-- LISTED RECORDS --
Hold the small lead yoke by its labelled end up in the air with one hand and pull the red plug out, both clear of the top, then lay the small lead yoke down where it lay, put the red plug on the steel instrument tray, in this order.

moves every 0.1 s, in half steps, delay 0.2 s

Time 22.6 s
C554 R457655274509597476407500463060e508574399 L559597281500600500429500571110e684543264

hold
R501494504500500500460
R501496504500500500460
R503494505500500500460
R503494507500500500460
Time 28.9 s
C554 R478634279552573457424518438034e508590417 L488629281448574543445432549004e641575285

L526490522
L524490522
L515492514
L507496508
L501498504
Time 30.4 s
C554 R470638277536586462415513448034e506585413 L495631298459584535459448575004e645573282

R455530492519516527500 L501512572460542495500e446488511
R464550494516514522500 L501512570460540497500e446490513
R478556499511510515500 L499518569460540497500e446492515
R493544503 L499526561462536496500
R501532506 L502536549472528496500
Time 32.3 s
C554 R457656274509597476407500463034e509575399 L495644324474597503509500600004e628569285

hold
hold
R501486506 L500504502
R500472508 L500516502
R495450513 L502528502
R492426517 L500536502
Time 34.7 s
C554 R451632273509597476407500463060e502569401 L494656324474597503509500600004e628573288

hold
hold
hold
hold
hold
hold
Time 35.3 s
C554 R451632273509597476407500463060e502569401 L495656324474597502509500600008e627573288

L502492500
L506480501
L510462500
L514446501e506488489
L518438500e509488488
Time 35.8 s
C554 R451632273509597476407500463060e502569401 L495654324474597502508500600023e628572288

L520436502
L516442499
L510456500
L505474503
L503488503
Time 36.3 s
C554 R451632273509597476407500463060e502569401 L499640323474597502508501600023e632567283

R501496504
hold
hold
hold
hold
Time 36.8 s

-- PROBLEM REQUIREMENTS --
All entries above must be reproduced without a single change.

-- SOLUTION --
Hold the small lead yoke by its labelled end up in the air with one hand and pull the red plug out, both clear of the top, then lay the small lead yoke down where it lay, put the red plug on the steel instrument tray, in this order.

moves every 0.1 s, in half steps, delay 0.2 s

Time 22.6 s
C554 R457655274509597476407500463060e508574399 L559597281500600500429500571110e684543264

hold
R501494504500500500460
R501496504500500500460
R503494505500500500460
R503494507500500500460
Time 28.9 s
C554 R478634279552573457424518438034e508590417 L488629281448574543445432549004e641575285

L526490522
L524490522
L515492514
L507496508
L501498504
Time 30.4 s
C554 R470638277536586462415513448034e506585413 L495631298459584535459448575004e645573282

R455530492519516527500 L501512572460542495500e446488511
R464550494516514522500 L501512570460540497500e446490513
R478556499511510515500 L499518569460540497500e446492515
R493544503 L499526561462536496500
R501532506 L502536549472528496500
Time 32.3 s
C554 R457656274509597476407500463034e509575399 L495644324474597503509500600004e628569285

hold
hold
R501486506 L500504502
R500472508 L500516502
R495450513 L502528502
R492426517 L500536502
Time 34.7 s
C554 R451632273509597476407500463060e502569401 L494656324474597503509500600004e628573288

hold
hold
hold
hold
hold
hold
Time 35.3 s
C554 R451632273509597476407500463060e502569401 L495656324474597502509500600008e627573288

L502492500
L506480501
L510462500
L514446501e506488489
L518438500e509488488
Time 35.8 s
C554 R451632273509597476407500463060e502569401 L495654324474597502508500600023e628572288

L520436502
L516442499
L510456500
L505474503
L503488503
Time 36.3 s
C554 R451632273509597476407500463060e502569401 L499640323474597502508501600023e632567283

R501496504
hold
hold
hold
hold
Time 36.8 s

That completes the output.